Sin amigos uno discurriría sin latido. Y es que, de alguna forma, son los que nos palpitan en el espacio-tiempo. A veces por todo lo alto celebrando, otras sin que nada suceda sucediendo todo. ¿De qué hablamos cuando nos repetimos? Entonces se produce el milagro de los panes y las risas. Porque el que tiene un amigo no tiene un tesoro, sino que se tiene a sí mismo en todas sus versiones, la oculta y la cumbre. De ahí el verbo perdonar, envejecer juntos, única ley no escrita de esas cosas que hacen los humanos que se quieren en la diferencia.
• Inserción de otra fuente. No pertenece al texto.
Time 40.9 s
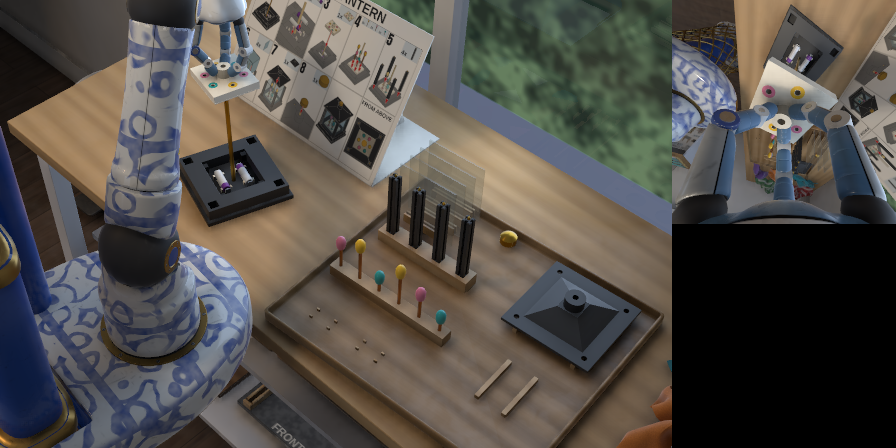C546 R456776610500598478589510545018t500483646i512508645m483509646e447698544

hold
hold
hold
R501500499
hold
Y las angustias se dividen, un poco menos las cuentas. Será porque la amistad es rara, se valora poco y renace en los pétalos de las clavelinas, flor perdida en los veranos de enero. Tiene que ver con que los amigos sonríen si te va mejor, con el empleo de silencios cuando el ruido emborrona los plazos y la vista. Ahí estamos, somos, y por eso seguimos tejiéndonos en el fragor de los abrazos. Curan, demuestran lo invisible, dan y dan.
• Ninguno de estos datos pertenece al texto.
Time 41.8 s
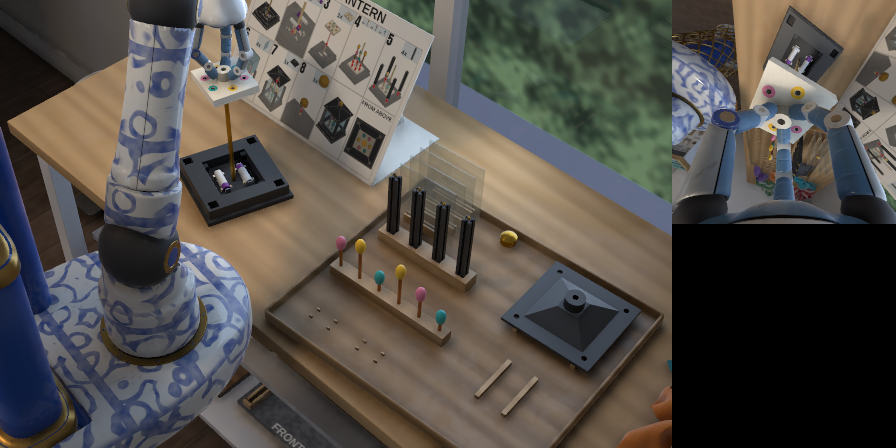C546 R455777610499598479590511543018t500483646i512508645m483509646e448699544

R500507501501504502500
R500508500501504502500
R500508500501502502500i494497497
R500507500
Siempre terminamos recurriendo a su certeza. A veces por estar lejos y en la misma ciudad, otras cuando abren su hombro sin querer nada más que querernos. Bueno, uno siempre es nada, menos si faltan. Con ellos las plantas del salón están a buen recaudo; siempre, como siempre están. Al final sale mejor tener amigos que irse de viaje y hacer fotos. En su piel nos vamos descubriendo, en sus ojos vemos el reflejo de una vida juntos. Son patria.